Alcohol addiction and alcoholism are the terms used for when a person becomes physically and/or emotionally dependant on the consumption of alcoholic beverages. Like any other addiction, alcohol addiction is gradually developed over time, harmful to the users mind and body, and very difficult to stop. Depending on the severity of the addiction and the amounts of alcohol being consumed, alcohol addiction can be a life threatening situation and often requires professional help to treat and overcome.
Fortunately, in this day and age, there are treatment centers and rehabilitation programs that have proven to be very effective in treating alcohol addiction with some private rehabilitation centers having success rates of over 75%. Success rates of rehabilitation programs vary from around 5% to 75% so it is crucial to get the best help that you can for treating alcohol addiction.

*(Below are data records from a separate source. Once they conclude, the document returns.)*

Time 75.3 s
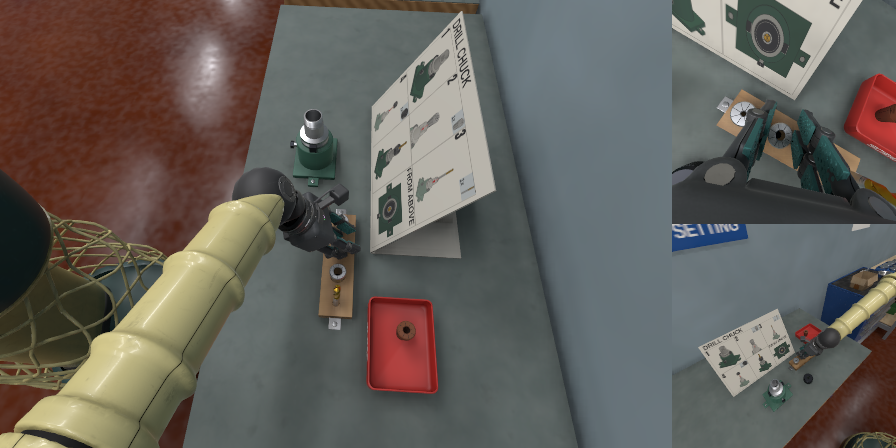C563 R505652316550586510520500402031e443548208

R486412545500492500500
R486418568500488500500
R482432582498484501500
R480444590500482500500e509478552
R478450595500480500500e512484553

Fators In Achieving Long Lasting Sobriety
Long Term Inpatient Rehab – When it comes to treatment for alcohol addiction, long term rehabilitation programs yield the highest success rates. The longer that a patient is able to stay in treatment, the greater the chance for a successful and lasting recovery. Long term inpatient, or residential, rehab is classified as a program that has a duration of more than 30 days where the patient resides at the treatment center.

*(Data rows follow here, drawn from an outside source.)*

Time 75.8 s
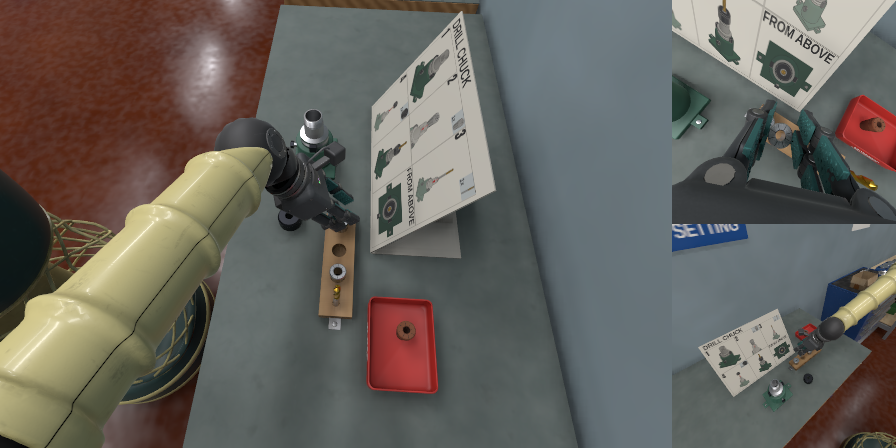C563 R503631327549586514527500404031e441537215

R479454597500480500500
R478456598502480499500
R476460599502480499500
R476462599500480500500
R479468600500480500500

Detoxification – Highly successful programs have a detox portion of their program which focuses on renewing the patients health and safely getting them threw the withdrawal period ithout the use of additional drugs. When the detox period is complete, patients are feeling well and are then able to focus on self improvement.
Cognitive Behavioral Therapy – Evidence has proven the effectiveness of cognitive therapy for the treatment of alcohol addiction. CBT is a therapy approach used to solve problems such as addiction by dealing with issues such as behavior, dysfunctional emotions and a person’s thought process. CBT originated through a merger of behavior and cognitive therapy with a major aspect of both types of therapy relating to the person dealing with things in present time which helps them make new decisions that are not dictated by their past.